The probate process explained

Probate is the process of dealing with the estate of someone who has died, which generally means clearing their debts and distributing their assets in accordance with their will. Being named executor or administrator of someone’s estate can seem daunting at first. But with a little help and advice, the probate process needn’t be stressful.

What does ‘probate’ mean?

The term ‘probate’ refers to the act of getting permission to carry out the wishes specified in a person’s will. In a broader sense, this term can also apply to the overall process of settling a person’s estate. Whoever is responsible for executing the will must abide by specific rules that dictate how to notify authorities and actually distribute the estate.

For permission to manage this process, you’ll need to apply for a grant of probate, or grant of confirmation in Scotland. There are separate rules if someone dies without a will, otherwise known as dying intestate.

How does probate work?

The term ‘probate’ refers to the act of getting permission to carry out the wishes specified in a person’s will. In a broader sense, this term can also apply to the overall process of settling a person’s estate. Whoever is responsible for executing the will must abide by specific rules that dictate how to notify authorities and actually distribute the estate.

The process for settling someone’s affairs will depend on whether you choose to do it yourself, or appoint a professional to act on your behalf. Appointing a professional can be a good idea and, if you are dealing with a complex estate, could be essential.

If you choose to carry out the will yourself, you will need to fill out the relevant forms (and, in England, apply to the Probate Registry) to obtain the right to act as an executor. Then you will be required to gather all the deceased individual’s assets and distribute them amongst the beneficiaries.

This will involve notifying banks, building societies, relevant government departments (such as the council and HMRC) of the person’s death, settling any accounts they hold, tallying up their assets and liabilities, paying off any inheritance tax that might be owed, and then distributing their assets.

Who is the executor of a will?

The person who administers probate is known as the ‘executor’ and is generally appointed in the deceased’s will. In most cases, the executor will be a family member or friend of the deceased. But it’s also possible to appoint a professional executor, typically a solicitor or will writer.

Professional executors will expect to be paid from the proceeds of the estate for carrying out this duty. They normally carry out the entire probate process and receive a fee for this, too.

Frequently Asked Questions

Often, your first experience with probate comes when a loved one dies, and you’re named as their executor. Below, we round up commonly asked questions from first-time executors.

In most cases, the person responsible for administering an estate will be chosen by the deceased and specified in the will. Typically, it will be a close friend or family member, or a legal professional, such as a solicitor. The deceased does not necessarily need to ask you, or seek your permission, before naming you as executor.

If there is no will, the deceased’s estate will be subject to intestacy rules, and the estate will be administered by the next of kin.

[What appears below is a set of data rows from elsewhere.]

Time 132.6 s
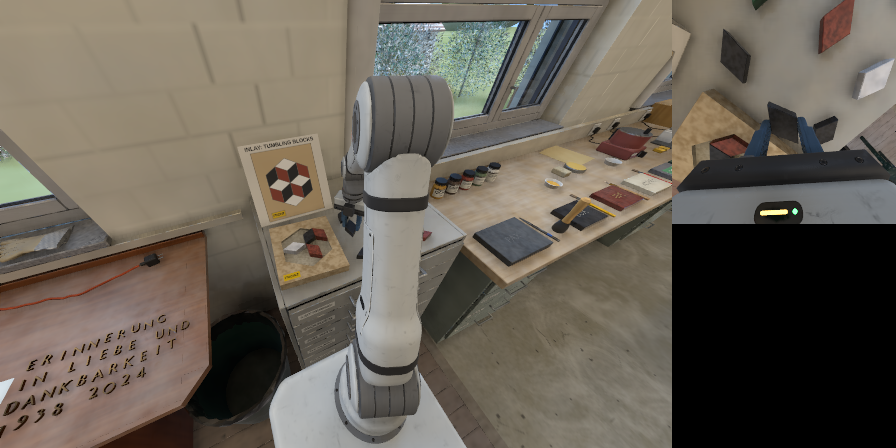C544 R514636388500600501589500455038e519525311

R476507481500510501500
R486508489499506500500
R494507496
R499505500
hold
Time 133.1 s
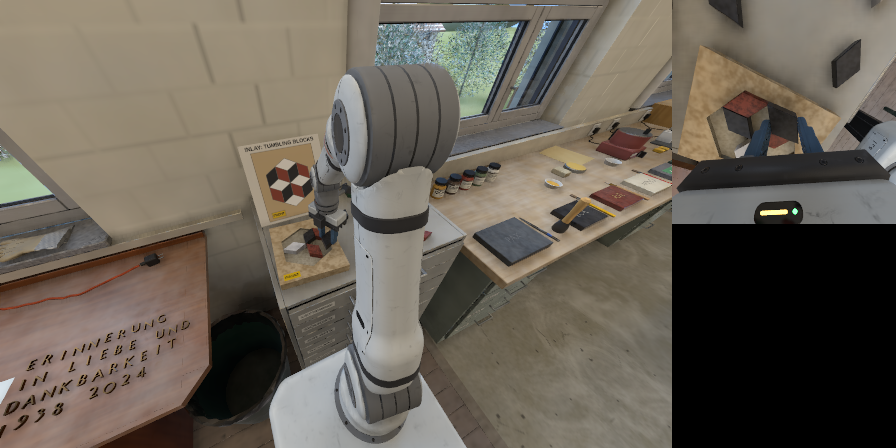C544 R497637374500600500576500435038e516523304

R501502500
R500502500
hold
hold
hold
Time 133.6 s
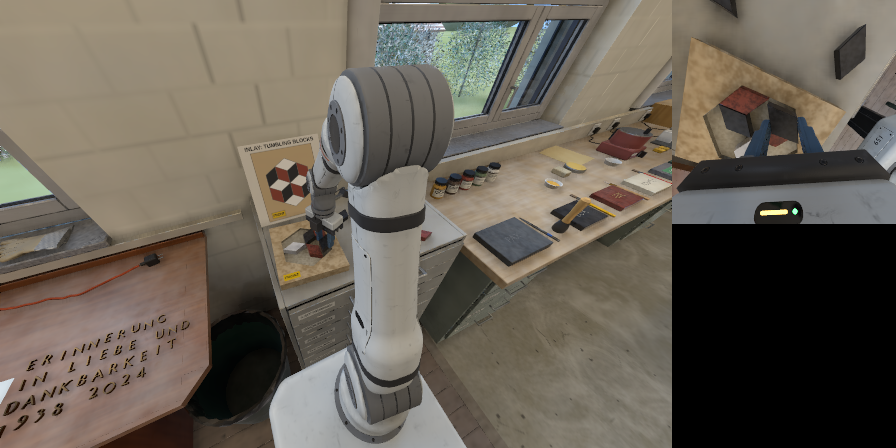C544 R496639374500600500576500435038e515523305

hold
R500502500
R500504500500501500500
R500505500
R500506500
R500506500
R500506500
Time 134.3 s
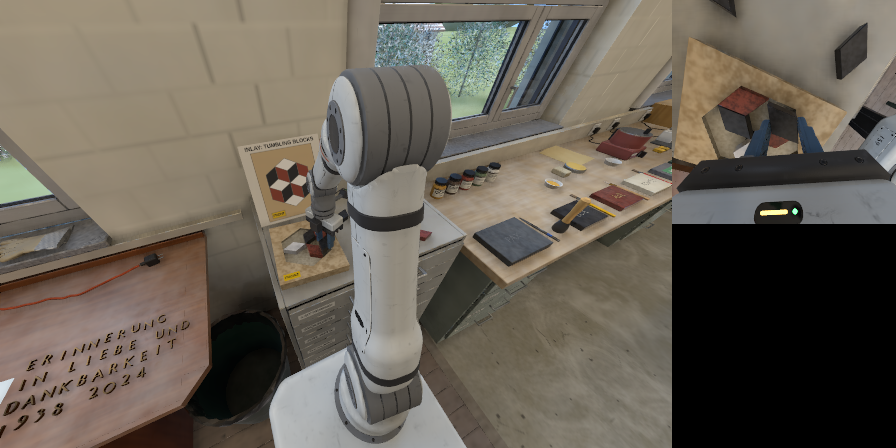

The executor named in a will can also be a beneficiary, meaning they can inherit assets from the deceased. In fact, it’s common for a person to appoint one of the major beneficiaries as their executor – for example, their partner or one of their children.

In many cases, a will may appoint more than one person to administer the estate, known as Joint Executors. A person may appoint joint executors to:

  • Share the workload
  • Give multiple family members decision-making power
  • Ensure oversight over executors’ work.

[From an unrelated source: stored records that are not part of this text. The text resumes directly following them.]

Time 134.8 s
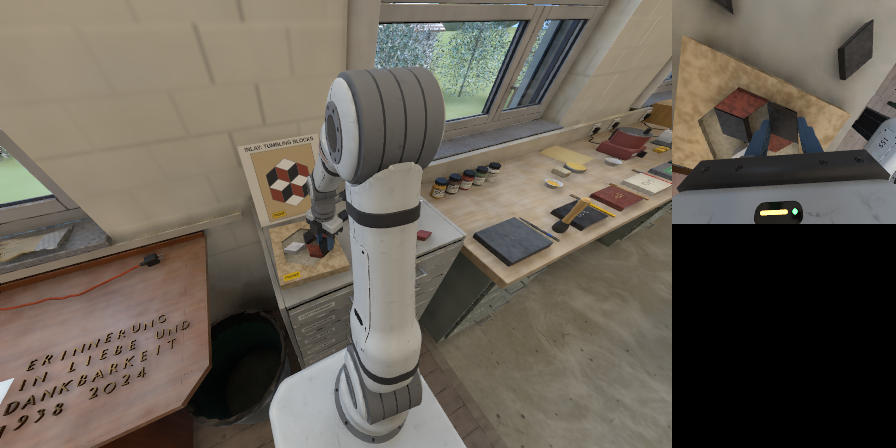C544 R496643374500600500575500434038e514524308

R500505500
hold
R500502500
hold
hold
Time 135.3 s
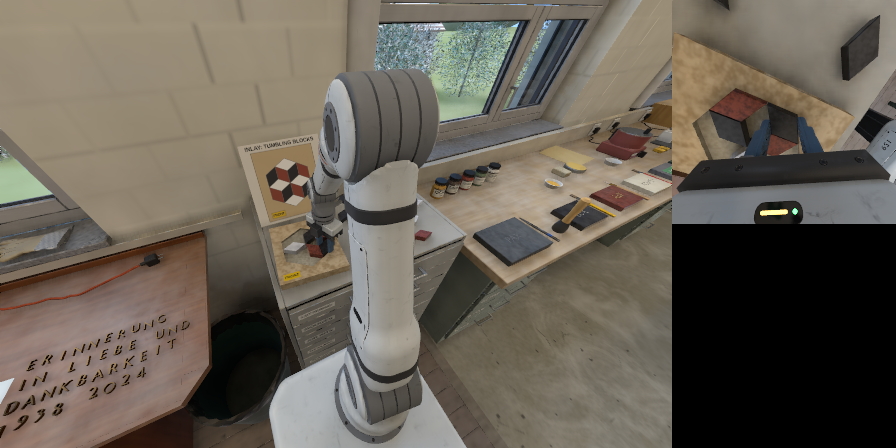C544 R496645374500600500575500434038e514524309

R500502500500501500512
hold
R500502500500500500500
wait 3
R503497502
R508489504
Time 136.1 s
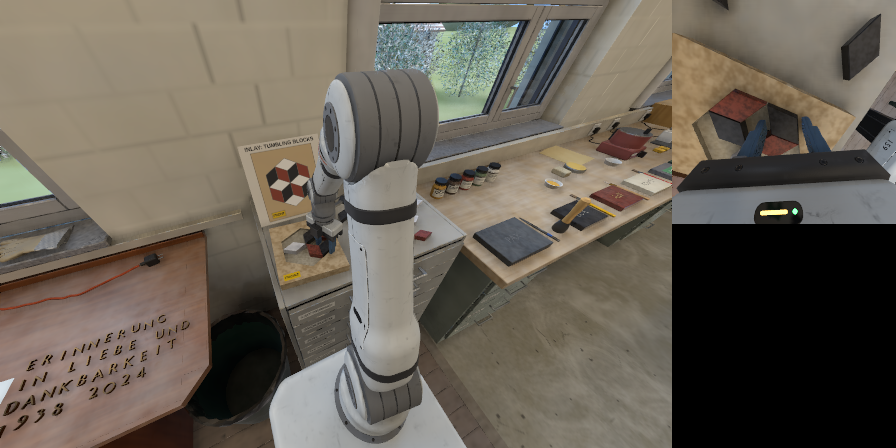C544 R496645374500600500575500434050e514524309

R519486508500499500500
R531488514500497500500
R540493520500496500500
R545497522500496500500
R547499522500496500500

If you’re appointed as a Joint Executor, you’ll need to work collaboratively with the others to ensure probate is managed effectively.

If you’re named as the executor of someone’s will, you can decide whether to settle the estate yourself, or to appoint a professional to work on your behalf.

Alternatively, you can decline to be the executor – if, for example, you don’t have time or you’re too unwell. In this case, you’ll need to sign a Renunciation, essentially resigning from the position. This won’t affect any entitlements you have as a beneficiary.

Another beneficiary may have to step up, or a professional will need to be employed to take your place.

The process can take a long time, even with a straightforward estate comprising just one or two bank accounts. Generally, it will take around three to six months from when the person dies, until the assets are distributed to beneficiaries. You should consider whether you’re able to take on this time commitment, or whether you’ll need assistance.

In most cases, you’ll need to apply for grant of probate before you can settle someone’s affairs. However, it may not be necessary if the deceased’s estate was worth less than £15,000, or if their assets were held jointly and are passing to a surviving spouse or civil partner.

It’s most common for a person to keep their will in their home, so the first step is to search the deceased person’s house. Safes, filing cabinets and locked drawers are obvious starting points. Obviously, you’ll need the permission of the deceased person’s family before you do this.

If the will isn’t kept at home, you can also ask their bank, as it may be stored in a safe deposit. Similarly, if they used a will-writing service, or a solicitor, it is possible that they hold the document.